By Michael Johnston:
ProShares continues to beef up its lineup of alternative ETFs, recently rolling out a pair of products that offer leveraged exposure to “breakeven inflation.” The new ETFs will deliver 3x and -3x daily leveraged exposure to indexes comprised of both long and short positions in ten-year bonds, with the goal of giving investors tools for betting on changes in the market’s expectations for inflation. The new ETFs are:
- UltraPro 10 Year TIPS/TSY Spread (NYSEArca:UINF - News): This ETF is linked to the Dow Jones Credit Suisse 10-Year Inflation Breakeven Index, a benchmark that consists of a long position in 10-year TIPS and a short position in Treasuries of the same duration. UINF seeks to deliver daily changes that correspond to 3x the daily change in that benchmark.
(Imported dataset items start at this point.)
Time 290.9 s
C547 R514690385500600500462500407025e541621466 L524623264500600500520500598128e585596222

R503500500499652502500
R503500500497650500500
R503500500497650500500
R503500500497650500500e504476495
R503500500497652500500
- UltraPro Short 10 Year TIPS/TSY Spread (NYSEArca:SINF - News): This ETF shoots for -3x daily exposure to the same benchmark, effectively giving investors a long position in Treasuries and a short position in TIPS.
UINF can be expected to perform well when TIPS outperform plain vanilla Treasuries, which would generally occur when inflation estimates are revised higher. SINF will move in the opposite direction, allowing investors to bet on declines in expected inflation.
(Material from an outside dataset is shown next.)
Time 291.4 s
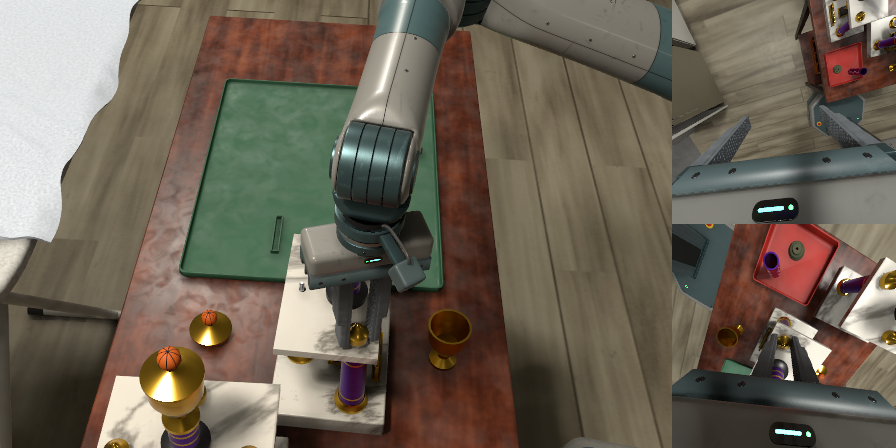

ProShares had previously launched two breakeven inflation ETFs focusing on longer-dated securities. The 30 Year TIPS/TSY Spread (NYSEArca:RINF - News) offers exposure to an index comprised of a long position in 30-year TIPS and a short position in 30-year Treasuries, while [[FINF]] offers -1x daily exposure to that index. Those ETFs, which debuted in January, generally exhibit very low volatility given the inclusion of both long and short positions. The new 3x and -3x products figure to deliver a bit more volatility.
Inflation is always a major concern for investors, and the current environment has done little to ease those worries. The last several years have seen the development of a number of different exchange-traded products designed to combat rising prices, including the new offerings from ProShares. These ETFs can be viewed as alternative to the various funds in the Inflation-Protected Bonds ETFdb Category, which generally consists of traditional long only exposure to TIPS. Led by the Barclays TIPS Bond Fund (NYSEArca:TIP - News), the 12 TIPS ETFs available to U.S. investors have aggregate assets of more than $25 billion.
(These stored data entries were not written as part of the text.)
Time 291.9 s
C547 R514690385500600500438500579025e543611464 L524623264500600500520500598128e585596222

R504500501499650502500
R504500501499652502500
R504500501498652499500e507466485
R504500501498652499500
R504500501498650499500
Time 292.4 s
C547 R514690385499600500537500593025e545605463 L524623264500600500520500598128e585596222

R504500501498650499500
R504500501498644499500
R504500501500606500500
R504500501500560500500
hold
Because the principal value of TIPS adjusts based on reported changes in the Consumer Price Index ((:CPI)), these bonds have historically been the default choice for protecting portfolios against inflation. But as many investors have noted, there are some potentially serious flaws with TIPS in that role. Like all bonds, TIPS are impacted by movements in interest rates; increases in the benchmarks controlled by the Fed tends to have an adverse impact on bond prices. Because interest rate hikes often accompany rising inflation, it is not uncommon to see bonds perform very poorly in inflationary environments, even when the principal amount adjusts with CPI [see Inflation ETF Special: 25 Ways To Fight Rising Prices].
The lineup of inflation-focused ETFs from ProShares includes both long and short positions, which essentially strips out the interest rate risk and leaves only the spread in yield between two generally similar asset classes. Breakeven inflation refers to the market’s expectations for what inflation will be in the future, as measured by the difference in yield between Treasury Inflation-Protected Securities (:TIPS) and traditional Treasuries. If the market’s expectations for the future rate of inflation increases (e.g., inflation is now expected to be 5% compared to 3% annually), the price of TIPS will climb relative to the price of otherwise similar Treasuries that do not adjust the principal amount based on inflation.
“Many investors carefully watch 10 year breakeven inflation but have not had access to a liquid and transparent way to act on their views,” said Michael L. Sapir, Chairman and CEO of ProShare Advisors LLC. “Now, for the first time, investors can try to take advantage of swings in 10 year inflation expectations with an ETF.”